Invasive disease caused by the bacterium Streptococcus pneumoniae, referred to as pneumococcal disease, remains a significant cause of morbidity and mortality worldwide, despite the availability of an effective vaccine. The persistence of pneumococcal disease stems in part from its population structure, which is comprised of several lineages that are strongly correlated with the bacterium’s capsular polysaccharide serotype. The vaccine targets only specific serotypes and as a result, after vaccine introduction, non-vaccine types fill the gap left by vaccine types. The processes by which this occurs and the evolutionary driving forces that generate and maintain pneumococcal population diversity are the focus of my postdoctoral research. To date, we have published the findings of our analysis that tested whether individuals’ antibodies to diverse pneumococcal protein antigens predict which strain they will subsequently be colonized with. This study was a collaboration between Johns Hopkins University Center for American Indian Health, Wellcome Trust Sanger Institute, and University College London. Now, I am working on a larger study of pneumococcal population dynamics leveraging ~1000 pneumococcal genomes carried by Native Americans spanning a 12 year period. In addition, as a continuation of the collaboration with the Sanger Institute, we are analyzing ~350 international pneumococcal genomes from the Global Pneumococcal Sequencing project. Together, these studies are addressing important questions regarding protein antigen vaccine feasibility, the future of conjugate vaccine development, and the larger evolutionary dynamics of bacterial pathogens.

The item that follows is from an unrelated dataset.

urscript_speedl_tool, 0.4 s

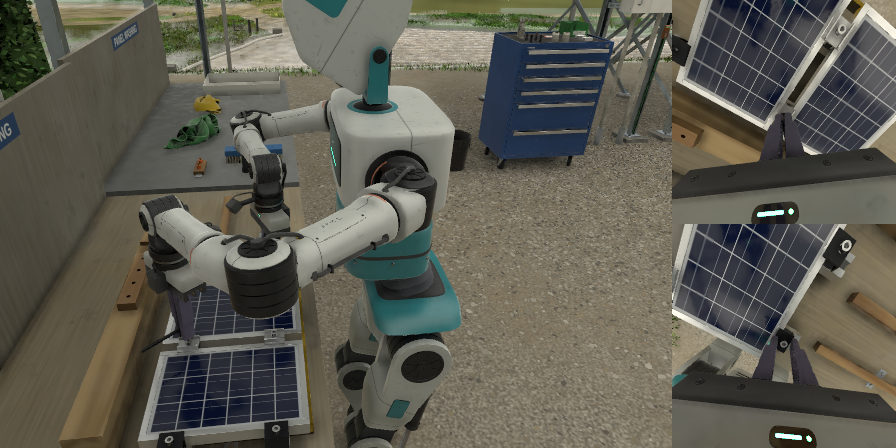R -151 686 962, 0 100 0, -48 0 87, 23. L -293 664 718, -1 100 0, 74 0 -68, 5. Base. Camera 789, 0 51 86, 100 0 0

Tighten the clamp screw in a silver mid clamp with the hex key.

Population genomics of Vibrio cholerae in Hispaniola.
In 2010, Haiti was subject to a series of natural disasters followed by the introduction of epidemic Vibrio cholerae, which had not been documented in Hispaniola for over 100 years. Using genomic data from clinical and aquatic environmental isolates collected in Haiti from 2010-2013, I studied the evolution and diversification of cholera as it emerged in Haiti. I illustrated the environmental dissemination of toxigenic V. cholerae O1 suggesting ongoing transmission between the aquatic environments and susceptible hosts. Assessment of evolutionary selective pressures demonstrated a progressive increase of non-synonymous substitutions, suggesting diversification likely was driven by positive selection. This finding had implications for virulence, transmission dynamics, and even vaccine efficacy. Subsequently, during environmental sampling in Haiti, we identified two non-toxigenic O1 isolates that were phylogenetically related to the O1 classical strain. Further genomic analysis of these strains with other historical toxigenic V. cholerae genomes showed that they shared a most recent common ancestor approximately ~1500 AD, suggesting that cholera may have been introduced to Hispaniola at this time. In addition, they possessed the necessary genetic machinery to receive the CTX phage and become toxigenic strains. This is a concern as these strains intermix with the current epidemic strain in the aquatic environment.

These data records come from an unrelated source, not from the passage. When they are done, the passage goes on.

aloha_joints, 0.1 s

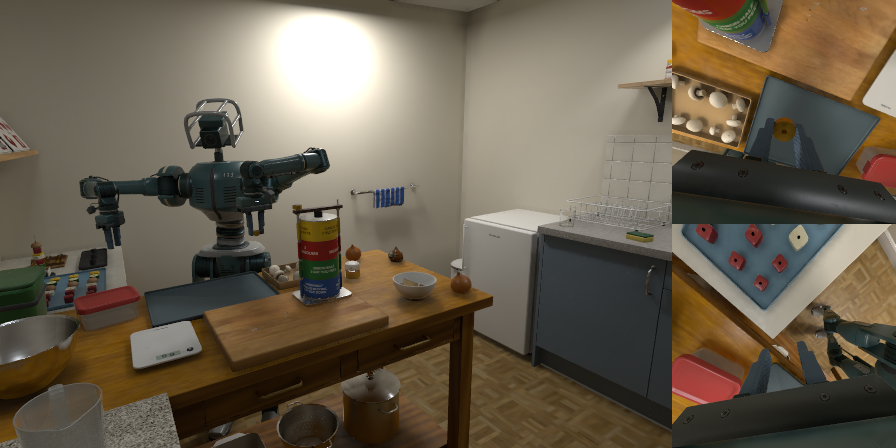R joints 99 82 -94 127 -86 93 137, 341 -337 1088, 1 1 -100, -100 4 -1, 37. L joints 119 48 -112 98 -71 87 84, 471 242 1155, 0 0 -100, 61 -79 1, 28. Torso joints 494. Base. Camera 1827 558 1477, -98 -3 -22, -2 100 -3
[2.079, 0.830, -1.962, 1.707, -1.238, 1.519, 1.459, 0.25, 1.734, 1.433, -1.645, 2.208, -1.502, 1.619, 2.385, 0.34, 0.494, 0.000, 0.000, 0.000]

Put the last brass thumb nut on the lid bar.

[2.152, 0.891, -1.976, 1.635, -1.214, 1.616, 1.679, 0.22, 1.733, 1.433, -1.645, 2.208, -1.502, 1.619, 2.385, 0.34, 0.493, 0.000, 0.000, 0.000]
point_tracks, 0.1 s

Phylodynamics and phylogeography of fast-evolving viral pathogens.
Phylogenetic analysis is a proven method for investigating the population demographic history of fast involving viruses. I have been involved in two studies investigating the population dynamics of viral pathogens utilizing Bayesian phylogeography. In the first study, I assisted in understanding the distribution of HIV subtypes in Morocco using viral sequencing data in conjunction with national surveillance data. This study found that HIV subtype distribution was compartmentalized among epidemiological risk groups and varied geographically. In the second study, I investigated the spatial dispersion of Ebola Zaire specifically assessing selection for advantageous mutation from 1976 to the current epidemic. I found that based on historical genomic data, the emergence of an advantageous mutation that radically changes the mode of transmission was possible but unlikely. Overall, both of these studies had direct application for ongoing management of HIV and EBOV epidemics and demonstrated the power of phylogenetic and population dynamic methods.